F1000Research versions: Dimensions treats each F1000Research revision as a separate record with its own DOI. fetch_dimensions.py handles this by fetching all versions and summing their citations. Currently only v1 of Snakemake 2021 renders a per-year chart; v2 has the majority of citations but no chart.
Year range: Edit YEAR_MIN / YEAR_MAX in each script to extend the range.
Adding papers: Add new entries to the PAPERS list in all four fetch_*.py scripts, then re-run all five scripts.

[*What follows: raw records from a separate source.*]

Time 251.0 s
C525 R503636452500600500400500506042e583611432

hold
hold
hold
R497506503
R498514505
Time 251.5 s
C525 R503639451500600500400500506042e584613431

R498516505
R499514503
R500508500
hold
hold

Dimensions scraping: The fetch_dimensions.py script extracts data from Highcharts charts on badge.dimensions.ai. If their page structure changes, the JS extraction (window._Highcharts) may need updating. As a fallback, use the Playwright MCP in Claude Code to manually navigate and extract data (see below).
iCite: Only covers PubMed-indexed papers. Uses the citedByPmidsByYear field which gives exact per-year counts. Some papers need PMID overrides (DOI lookup fails) — these are hardcoded in fetch_icite.py.

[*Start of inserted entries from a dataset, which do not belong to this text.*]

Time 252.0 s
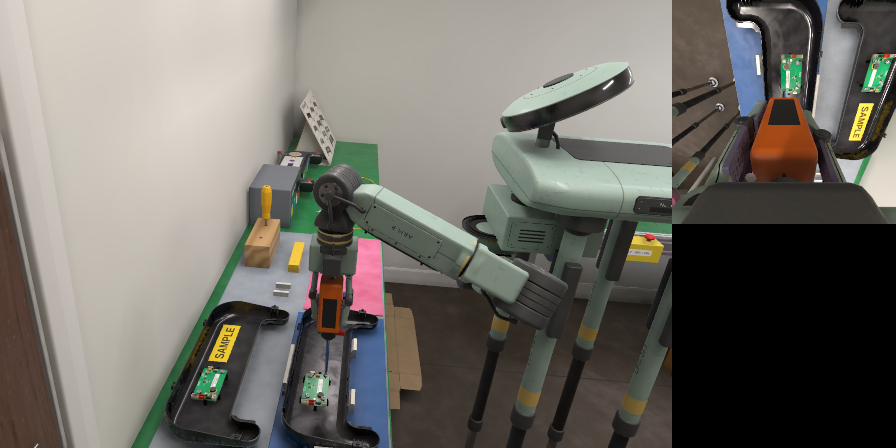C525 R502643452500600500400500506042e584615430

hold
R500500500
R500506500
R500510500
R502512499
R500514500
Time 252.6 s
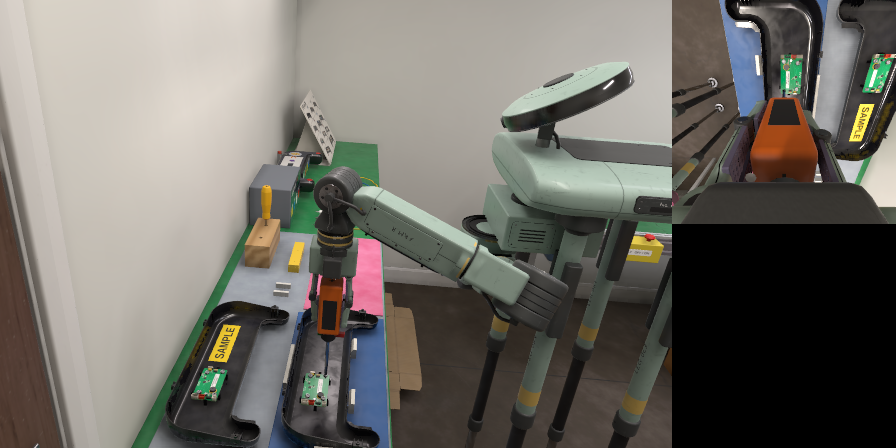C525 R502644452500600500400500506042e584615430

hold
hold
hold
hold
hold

Scopus DOI mismatches: Scopus returned the wrong record for two DOIs — 10.1186/gb-2012-13-10-r86 (Galaxy 2012) resolved to a histone PTM paper, and 10.1093/bioinformatics/btx152 (Pachyderm) resolved to HiC-spector. Both have been excluded from the Scopus summary in scopus/citation_data.json (their by_year data is removed; the entries are kept with an error field). If Scopus fixes this in future, re-run fetch_scopus.py.